Лабаз производил весьма мрачное впечатление. Для комнаты он был слишком большой и очень темный. Эдакая низенькая избушка с дверью-лазом. Жуть.
– Гроб тоже подлинный? – спросил я. Не без иронии, однако.
– Гроб? Нет, – Лепяго даже не понял шутки. – Настоящий найти не удалось. Но этот один старый эвенк вытесал, – поспешно добавил он, словно испугавшись, что мы усомнимся в ценности экспоната. – Он, скажу я вам, достаточно здесь прожил и родился еще до советской власти.
– Силен, – молвил Слава, непонятно, то ли в отношении гроба, то ли эвенка. А может быть, директора.
– Ну, а посетителей много бывает? – задал я каверзный вопрос.
– Детишки в основном. Из школы. И слушают, знаете ли, с таким удовольствием, – похвастался Лепяго. – Для них ведь это все – давнее прошлое. Что они здесь видят? Зону, конвой, своих таких же. Ну, в тайгу сходят. Родители у них понаехали кто откуда, их ведь тоже переводят по ведомству. Так что развлечениями молодежь не избалована, да и нет тут молодежи почти. После школы сразу в город уезжает, а кто и раньше – с родителями вместе.
– Одно слово – мусор, – процедил корефан.
– Вы, я вижу, сидели? – заметил Лепяго. Слава в ответ только цыкнул. – У меня у самого отец здесь чалился. Вот, был с его дедушкой знаком, – кивнул он на Вадика. – Да, – сказал он Гольдбергу, – я и вашего батю видел, пацаном еще. Помню, заходил, гостинцев от Исаака Моисеевича привез. Мы с родителями тогда на Левой стороне жили. Его геологическая партия в порту остановилась, в бараках. А там пьянка была, и пырнул его кто-то ножиком.

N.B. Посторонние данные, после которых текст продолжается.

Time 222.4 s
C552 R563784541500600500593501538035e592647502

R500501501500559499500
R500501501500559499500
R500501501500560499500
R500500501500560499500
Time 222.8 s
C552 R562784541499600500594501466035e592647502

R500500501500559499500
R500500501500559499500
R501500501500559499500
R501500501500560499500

– Ах, вот как, – с натугой выдавил Вадик.
– А в тайге эвенки остались? – Я взглянул на расстроенного энтомолога и решил поменять тему разговора. Вадик расстроился, что было вполне понятно. Новая версия гибели отца оказалась еще печальнее; одно дело, когда утонул человек, и совершенно другое, когда по пьяни зарезали. Вот стал бы Иосиф врачом или искусствоведом, как братец, глядишь, и жил бы сейчас. Все эти мысли отразились у Гольдберга на лице.
– В тайге? – спохватился Андрей Николаевич, догадавшийся оставить горестную тематику. – Остались, конечно. У нас, в Усть-Марье, чистокровных давно нет, а выше по реке должны были остаться. Охотники там всякие, промысловики.

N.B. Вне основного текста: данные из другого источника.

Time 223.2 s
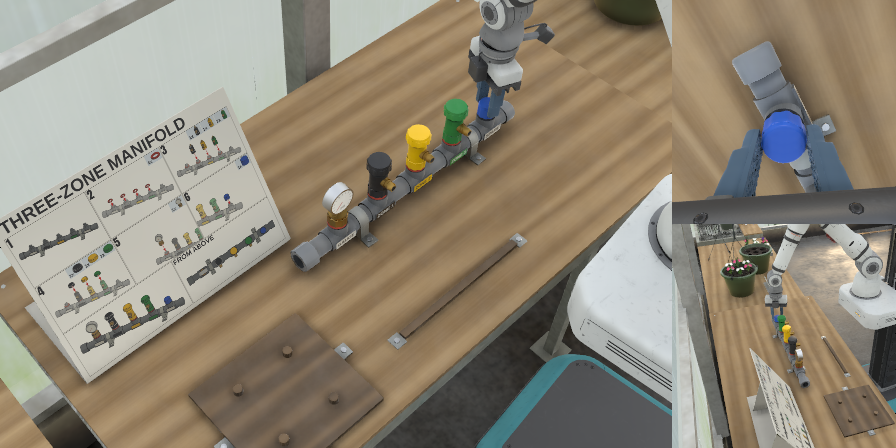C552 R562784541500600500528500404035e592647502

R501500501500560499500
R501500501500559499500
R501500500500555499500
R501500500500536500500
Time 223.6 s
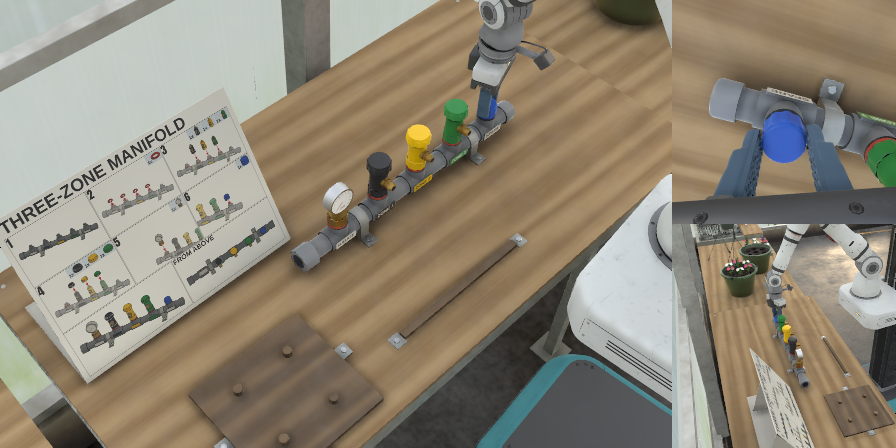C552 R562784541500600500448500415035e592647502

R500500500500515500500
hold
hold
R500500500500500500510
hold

Гольдберг-младший продолжал стремительно мрачнеть.
– А теперь, – с фальшивым воодушевлением пригласил Лепяго, – перейдем в нумизматический зал нашего музея!

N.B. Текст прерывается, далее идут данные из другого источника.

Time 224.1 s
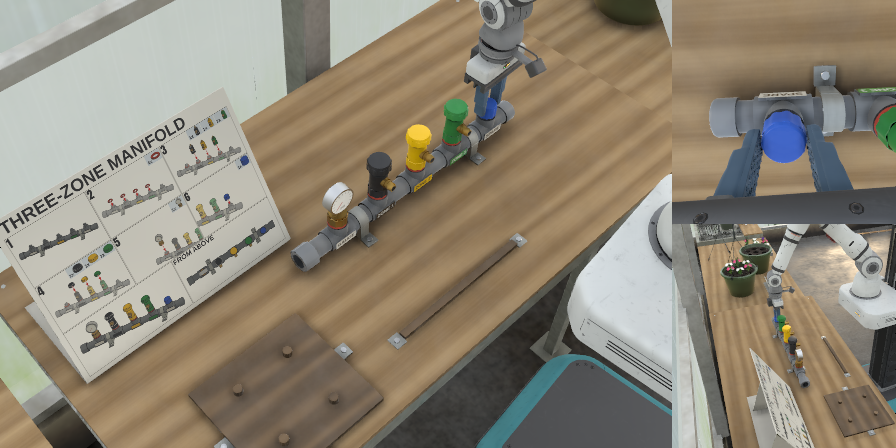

«Сюрреализм! – мелькнуло в голове. – Нумизматический зал! Приехали к черту на рога искать сокровища, и сразу же попадаем в кунсткамеру, а теперь еще и на нумизматический зал предстоит взглянуть. И где – в глухой зажопине, которой даже на карте нет. Тоже мне кладезь культурного достояния районного значения; овеществленная эманация размышлений начальника колонии. Сюр, самый настоящий сюр этот краеведческий музей при Доме офицеров: фантом мысли чекиста, по которому нас водит сын политзаключенного. Каков же здесь может быть нумизматический зал – пара екатерининских пятаков, уцелевших со времен казацкой экспансии?»